What is the probability of randomly generating a tautology?

Question

Suppose we randomly generate a classical Hilbert propositional calculus formula $F$ with $n$ variables, using the following method:

$F = x_i$ for each of $i \leq n$ with probability $\frac{1}{n+2}$.

$F = \neg F_1$, where $F_1$ is generated independently using the same method.

$F = F_1 \to F_2$, where $F_1$ and $F_2$ are generated independently using the same method.

It follows from the extinction criterion for the Galton-Watson branching processes, that the process of generation will terminate with probability $1$ and thus our random formula is well defined.

My question is:

What is the probability that $F$ is a tautology?

It is clearly less, than $\frac{2}{n+2}$. However, it is clearly greater, than $\frac{n}{(n + 2)^3}$ which is the probability of generating a formula of the form $x_i \to x_i$.

Answer 1

Nice question! I doubt that you'll find a closed form for arbitrary $n$, but I'll solve it for $n=1$, and higher values of $n$ could be treated analogously with more effort.

Classify the formulas according to which valuations satisfy them. For $n=1$, that makes $2^{2^1}=4$ different types of formulas: Those that are equivalent to $x_1$, those that are equivalent to $\neg x_1$, the tautologies and the contradictions. Denote the probabilities of generating one of these by $a$, $b$, $c$ and $d$, respectively. Then the recursive generation process implies the following equations:

\begin{eqnarray*} a&=&\frac13(1+b+ca+ba+bd)\;,\\ b&=&\frac13(0+a+cb+ab+ad)\;,\\ c&=&\frac13(0+d+aa+bb+cc+ac+bc+da+db+dc+dd)\;,\\ d&=&\frac13(0+c+cd)\;. \end{eqnarray*}

According to Wolfram|Alpha, this system of equations has a solution

$$ a\approx0.485694\;,\\ b\approx0.226917\;,\\ c\approx0.211531\;,\\ d\approx0.075859\;. $$

Thus, for $n=1$, the probability of generating a tautology is approximately $0.211531$.

Obviously, this will get pretty complicated pretty quickly with increasing $n$, as there are $2^{2^n}$ different classes of formulas to consider.
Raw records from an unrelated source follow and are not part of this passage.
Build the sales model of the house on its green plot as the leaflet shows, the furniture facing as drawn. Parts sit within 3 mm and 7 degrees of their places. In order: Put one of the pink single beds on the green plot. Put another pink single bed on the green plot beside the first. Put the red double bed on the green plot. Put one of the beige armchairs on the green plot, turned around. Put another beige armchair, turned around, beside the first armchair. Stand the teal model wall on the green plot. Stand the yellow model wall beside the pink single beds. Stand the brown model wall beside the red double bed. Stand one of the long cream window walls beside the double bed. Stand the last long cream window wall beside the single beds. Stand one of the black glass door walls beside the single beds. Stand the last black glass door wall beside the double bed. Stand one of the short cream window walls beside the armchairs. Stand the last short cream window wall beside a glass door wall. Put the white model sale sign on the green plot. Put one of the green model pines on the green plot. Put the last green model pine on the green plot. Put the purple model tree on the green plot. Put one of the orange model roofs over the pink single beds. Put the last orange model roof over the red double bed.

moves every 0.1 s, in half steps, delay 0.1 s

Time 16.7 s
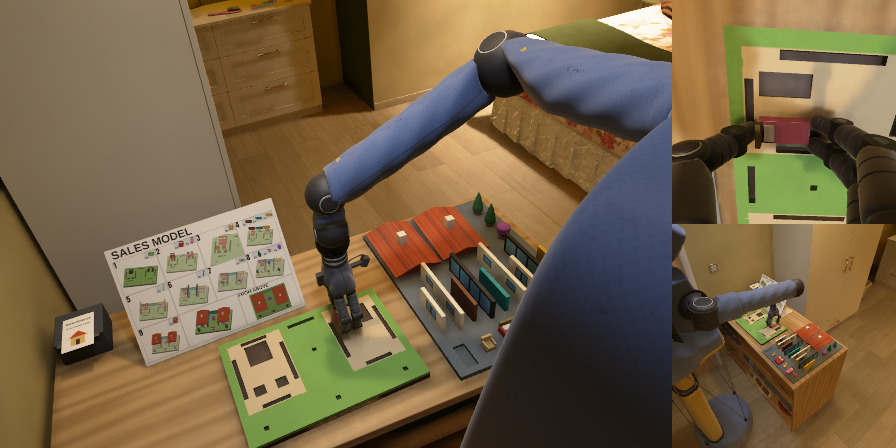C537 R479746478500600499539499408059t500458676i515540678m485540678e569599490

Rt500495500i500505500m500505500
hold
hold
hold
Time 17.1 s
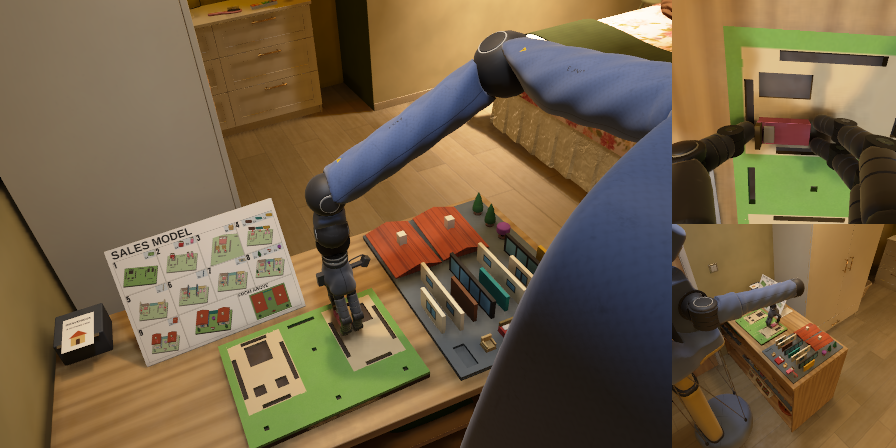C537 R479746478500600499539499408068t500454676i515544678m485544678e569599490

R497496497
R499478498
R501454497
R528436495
This can be slightly reduced by a factor of about $n!$ by taking into account the symmetry under permutation of the variables, but even just for $n=2$ that leaves $12$ variables.

Answer 2

The probability that a formula generated that way is a tautology is

$$\frac{1}{n^2} + O(\frac{1}{n^3})$$

for large $n$.

To demonstrate this, let's call the probability that our formula is always true as $x$ and that our formula is always false as $y$.

Notice the following facts:

$x_i$ is sometimes true and sometimes false.
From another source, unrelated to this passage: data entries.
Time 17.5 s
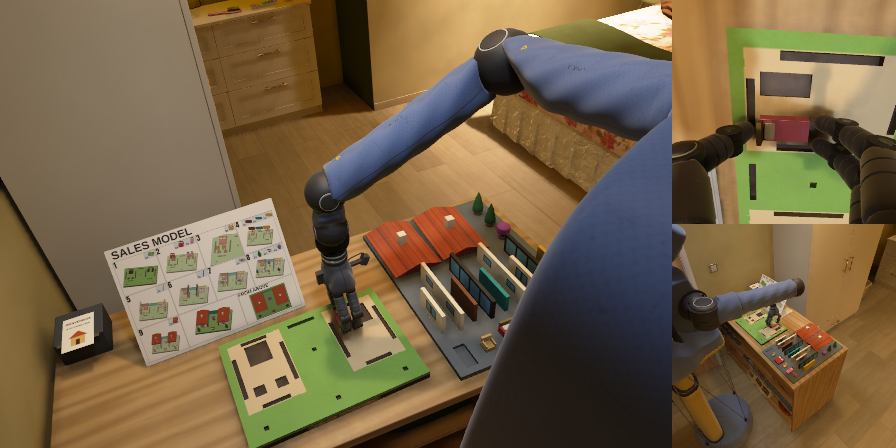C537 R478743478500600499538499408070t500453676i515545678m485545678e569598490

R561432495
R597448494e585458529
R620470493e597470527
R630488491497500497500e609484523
$\neg A$ is always true iff $A$ is always false.

$\neg A$ is always false iff $A$ is always true.

$x_i \to A$ is always true iff either $A = x_i$ or $A$ is always true.

$x_i \to A$ is true when $x_i$ is false (which sometimes happens)

$A \to x_i$ is always true iff either $A = x_i$ or $A$ is always false.

$A \to x_i$ is true when $x_i$ is true (which sometimes happens)

THe probability of generating any formula of type different from above mentioned ones is $O(\frac{1}{n^3})$

From this we can derive the following system of equations:

$$x = \frac{y}{n+2} + \frac{n}{n+2}(\frac{n}{(n+2)^2} + x + y) + O(\frac{1}{n^3})$$

$$y = \frac{x}{n+2} + O(\frac{1}{n^3})$$

When solving this system of equations we get $x = \frac{1}{n^2} + O(\frac{1}{n^3})$, Q.E.D.